Wesley était dans l'armée et peu de temps après son départ, il a dévoilé des secrets cachés de "contrôle de l'esprit" que le gouvernement et d'autres utilisaient pour obtenir tout ce qu'ils voulaient.

Ce sont exactement les mêmes SECRETS que beaucoup de célébrités (en particulier celles qui "sortent de rien") et de gens d'affaires de premier plan pour devenir riches et célèbres.

Vous savez probablement que vous n'utilisez que 10% de votre cerveau.

C'est principalement parce que la plupart de votre cerveau est INEXPLOITÉ.

Peut-être que cette expression a même eu lieu DANS VOTRE propre cerveau. comme il l'a fait dans mon bon ami Wesley Virgin cerveau il y a environ sept ans, alors qu'il conduisait un seau à ordures sans permis et abîmé d'une voiture avec un permis de conduire suspendu et 3,20 $ sur son compte bancaire.

"Je suis absolument frustré de passer par un test de vie pour vérifier ! Quand vais-je enfin réussir ?"

Vous avez fait partie de ces pensées, n'est-ce pas ?

Votre success story va s'écrire. Vous devez commencer à croire en VOUS.

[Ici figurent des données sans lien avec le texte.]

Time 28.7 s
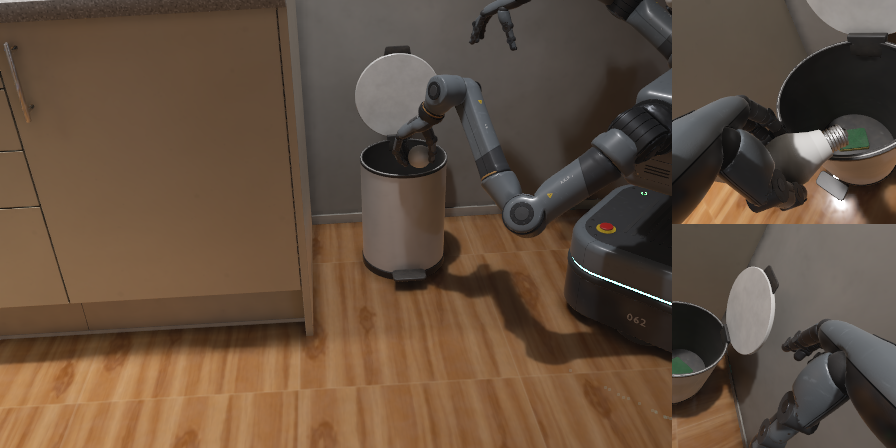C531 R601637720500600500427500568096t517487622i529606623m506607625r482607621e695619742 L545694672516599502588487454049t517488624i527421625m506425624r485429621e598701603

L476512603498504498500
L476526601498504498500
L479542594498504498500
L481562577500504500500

Base structurelle de la régulation des gènes par le système répresseur-opérateur Tet inductible par la tétracycline

Le répresseur tétracycline (TetR) régule le mécanisme de résistance le plus abondant contre l'antibiotique tétracycline chez les bactéries gram-négatives. La protéine TetR et ses mutants sont couramment utilisés comme éléments de contrôle pour réguler l'expression des gènes chez les eucaryotes supérieurs. Nous présentons la structure cristalline de l'homodimère TetR en complexe avec son opérateur ADN palindromique à une résolution de 2,5 Å. La comparaison avec la structure de TetR en complexe avec l'inducteur tétracycline-Mg 2+ permet de déduire le mécanisme d'induction. La liaison de l'inducteur dans le noyau du répresseur initie des changements de conformation en commençant par le déroulement C-terminal et le déplacement de la courte hélice α6 dans chaque monomère. Cela force un mouvement de type pendule de l'hélice α4, qui augmente la séparation des domaines de liaison à l'ADN attachés de 3 Å, abolissant l'affinité de TetR pour son ADN opérateur.